What a marvelous mismatch!

Manny Pacquiao was a masterpiece, Lucas Matthysse a big joke.

There are several other superlatives fit to celebrate Pacquiao’s glittering one-man show in Kuala Lumpur on Sunday.  He indeed looked nearly as magnificent as the younger Pacquiao of old. Better yet, he was magically more mature. He has patiently, painfully graduated from a devil-may-care slugger into masterful well-rounded warrior.

Pacquiao himself was a masterpiece. But it would be wrong to call his triumph, the 60th in his legendary career, a classic, or one memorable theater for the ages.

There was hardly a conflict, no clear risk. There was also the absence of catharsis.

The tale was concluded right after the first round.

Of course, the one-sided result generated instant hysteria, to the point that it had been taken as a victory song that supposedly united our poor conflicted nation.

There swirled an infectious national delight.

Yes, marvelous. But wasn’t the fight, in its impurity, also a tasteless and shameful mismatch?

Majority of local fans would realize the morning after how they had been short-changed, as though served a spoiled dish in a banquet.

Pacquiao, 39, did loom young as 28 at the first bell.

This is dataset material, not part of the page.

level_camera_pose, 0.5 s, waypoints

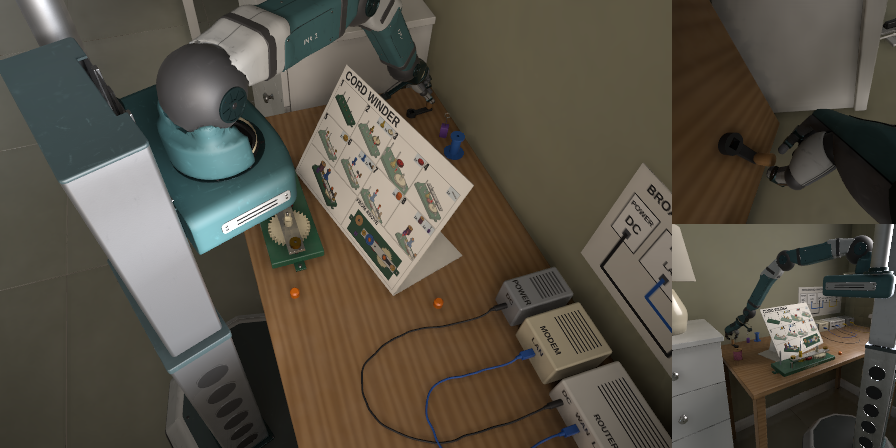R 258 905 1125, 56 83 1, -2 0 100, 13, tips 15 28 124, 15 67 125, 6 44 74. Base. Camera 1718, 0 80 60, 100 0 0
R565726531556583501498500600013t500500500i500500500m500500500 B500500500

He was cautious, tentative at the start.

It took no time before he turned sharp and wholly dominant, thereby reducing Matthysse into an easy cowering target.

Pacquiao dropped his confused, undecided foe a total of three times, before the referee waved Matthysse out after he spat his mouthpiece at the end of the seventh round.

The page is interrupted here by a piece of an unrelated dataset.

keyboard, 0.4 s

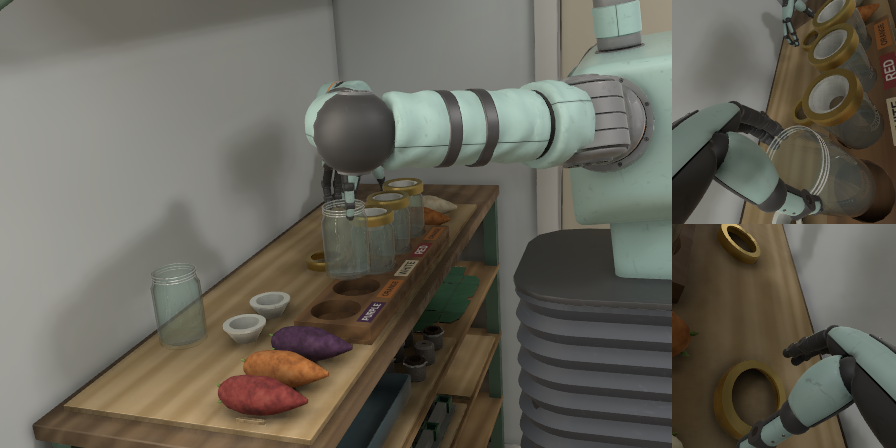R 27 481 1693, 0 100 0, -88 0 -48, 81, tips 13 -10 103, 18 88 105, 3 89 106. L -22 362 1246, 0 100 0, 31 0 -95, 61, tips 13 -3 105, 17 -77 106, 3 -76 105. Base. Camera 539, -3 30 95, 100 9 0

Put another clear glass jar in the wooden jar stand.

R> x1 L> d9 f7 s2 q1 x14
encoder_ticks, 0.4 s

By the way, a couple of days before the championship, Pacquiao said he felt young and fully renewed.

“I’m excited, I’m hungry, I’m happy,” he declared.

Ahead of Pacquiao, Matthysse, heavily tattooed like a feared goon, was claiming he would be ready to die to defend his crown.

What caused the dreadful deterioration?

“Matthysse did not fight. He did not try,” cried the famous boxing expert and analyst Teddy Atlas.

Defended Matthysse:, heading home after collecting a fat paycheck  “I go home with my head raised very high. I came in and in there but nothing played out as I wanted.”

It could be the end of his career, but Matthysse said he would rest before deciding on his future.

Is there a future for a high-powered warrior, a knockout artist, who surrendered on his knees without taking a legit killer punch?

Mathysse was a big joke.

He was undecided on whether to run to the bank or return to his corner.